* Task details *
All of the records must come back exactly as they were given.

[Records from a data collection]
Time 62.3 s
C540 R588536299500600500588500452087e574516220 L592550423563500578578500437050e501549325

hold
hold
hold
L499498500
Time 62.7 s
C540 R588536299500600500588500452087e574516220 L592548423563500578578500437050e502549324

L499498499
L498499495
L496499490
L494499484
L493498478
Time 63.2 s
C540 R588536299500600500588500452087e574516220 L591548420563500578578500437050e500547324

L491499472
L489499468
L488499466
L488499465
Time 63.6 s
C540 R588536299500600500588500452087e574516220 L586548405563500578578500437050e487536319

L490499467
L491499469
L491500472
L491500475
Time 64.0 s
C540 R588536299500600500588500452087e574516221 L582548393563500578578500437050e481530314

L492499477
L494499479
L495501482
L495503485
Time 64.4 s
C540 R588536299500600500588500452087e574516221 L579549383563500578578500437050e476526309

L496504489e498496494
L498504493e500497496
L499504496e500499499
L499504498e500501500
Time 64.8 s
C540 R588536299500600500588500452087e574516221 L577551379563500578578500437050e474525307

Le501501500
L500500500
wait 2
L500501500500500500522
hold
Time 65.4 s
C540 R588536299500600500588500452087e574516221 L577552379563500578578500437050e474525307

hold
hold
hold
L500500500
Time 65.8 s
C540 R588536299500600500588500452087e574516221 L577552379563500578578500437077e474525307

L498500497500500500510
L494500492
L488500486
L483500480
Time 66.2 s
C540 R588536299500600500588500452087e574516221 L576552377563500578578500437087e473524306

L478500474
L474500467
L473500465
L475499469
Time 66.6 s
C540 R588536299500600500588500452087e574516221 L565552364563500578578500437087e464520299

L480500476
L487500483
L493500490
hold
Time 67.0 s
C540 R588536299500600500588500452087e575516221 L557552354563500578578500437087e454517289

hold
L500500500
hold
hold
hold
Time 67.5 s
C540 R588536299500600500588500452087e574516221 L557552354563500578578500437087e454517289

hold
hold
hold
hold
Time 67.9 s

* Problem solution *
Time 62.3 s
C540 R588536299500600500588500452087e574516220 L592550423563500578578500437050e501549325

hold
hold
hold
L499498500
Time 62.7 s
C540 R588536299500600500588500452087e574516220 L592548423563500578578500437050e502549324

L499498499
L498499495
L496499490
L494499484
L493498478
Time 63.2 s
C540 R588536299500600500588500452087e574516220 L591548420563500578578500437050e500547324

L491499472
L489499468
L488499466
L488499465
Time 63.6 s
C540 R588536299500600500588500452087e574516220 L586548405563500578578500437050e487536319

L490499467
L491499469
L491500472
L491500475
Time 64.0 s
C540 R588536299500600500588500452087e574516221 L582548393563500578578500437050e481530314

L492499477
L494499479
L495501482
L495503485
Time 64.4 s
C540 R588536299500600500588500452087e574516221 L579549383563500578578500437050e476526309

L496504489e498496494
L498504493e500497496
L499504496e500499499
L499504498e500501500
Time 64.8 s
C540 R588536299500600500588500452087e574516221 L577551379563500578578500437050e474525307

Le501501500
L500500500
wait 2
L500501500500500500522
hold
Time 65.4 s
C540 R588536299500600500588500452087e574516221 L577552379563500578578500437050e474525307

hold
hold
hold
L500500500
Time 65.8 s
C540 R588536299500600500588500452087e574516221 L577552379563500578578500437077e474525307

L498500497500500500510
L494500492
L488500486
L483500480
Time 66.2 s
C540 R588536299500600500588500452087e574516221 L576552377563500578578500437087e473524306

L478500474
L474500467
L473500465
L475499469
Time 66.6 s
C540 R588536299500600500588500452087e574516221 L565552364563500578578500437087e464520299

L480500476
L487500483
L493500490
hold
Time 67.0 s
C540 R588536299500600500588500452087e575516221 L557552354563500578578500437087e454517289

hold
L500500500
hold
hold
hold
Time 67.5 s
C540 R588536299500600500588500452087e574516221 L557552354563500578578500437087e454517289

hold
hold
hold
hold
Time 67.9 s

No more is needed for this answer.